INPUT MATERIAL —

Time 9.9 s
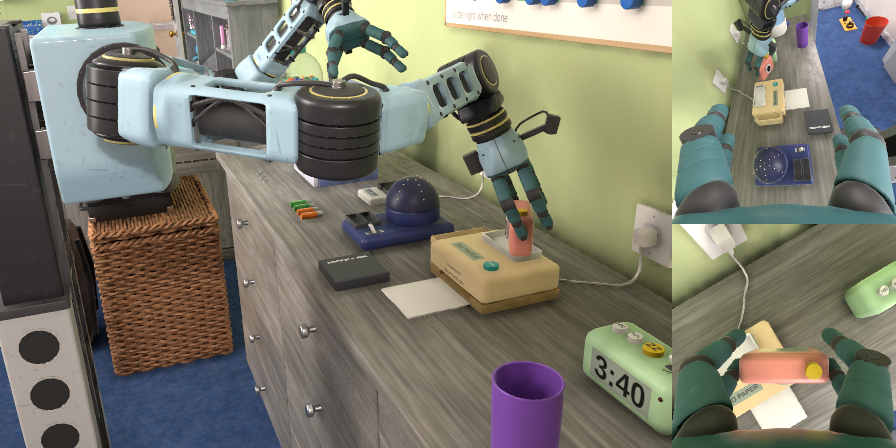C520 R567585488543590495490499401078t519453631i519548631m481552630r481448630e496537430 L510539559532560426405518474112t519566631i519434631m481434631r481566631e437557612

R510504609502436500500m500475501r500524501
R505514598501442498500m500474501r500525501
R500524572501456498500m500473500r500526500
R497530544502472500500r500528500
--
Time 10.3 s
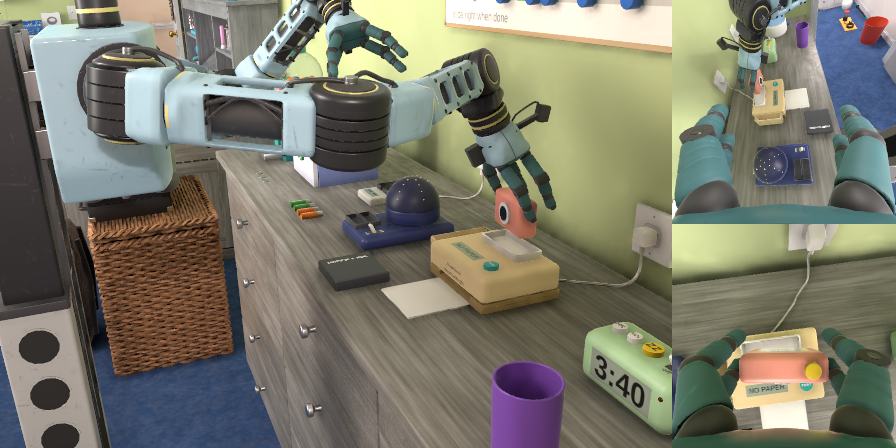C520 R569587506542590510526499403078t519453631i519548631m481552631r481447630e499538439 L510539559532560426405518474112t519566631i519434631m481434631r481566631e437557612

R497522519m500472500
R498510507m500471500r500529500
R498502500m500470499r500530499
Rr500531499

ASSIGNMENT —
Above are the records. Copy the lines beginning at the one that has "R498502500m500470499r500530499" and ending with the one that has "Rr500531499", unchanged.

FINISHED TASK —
R498502500m500470499r500530499
Rr500531499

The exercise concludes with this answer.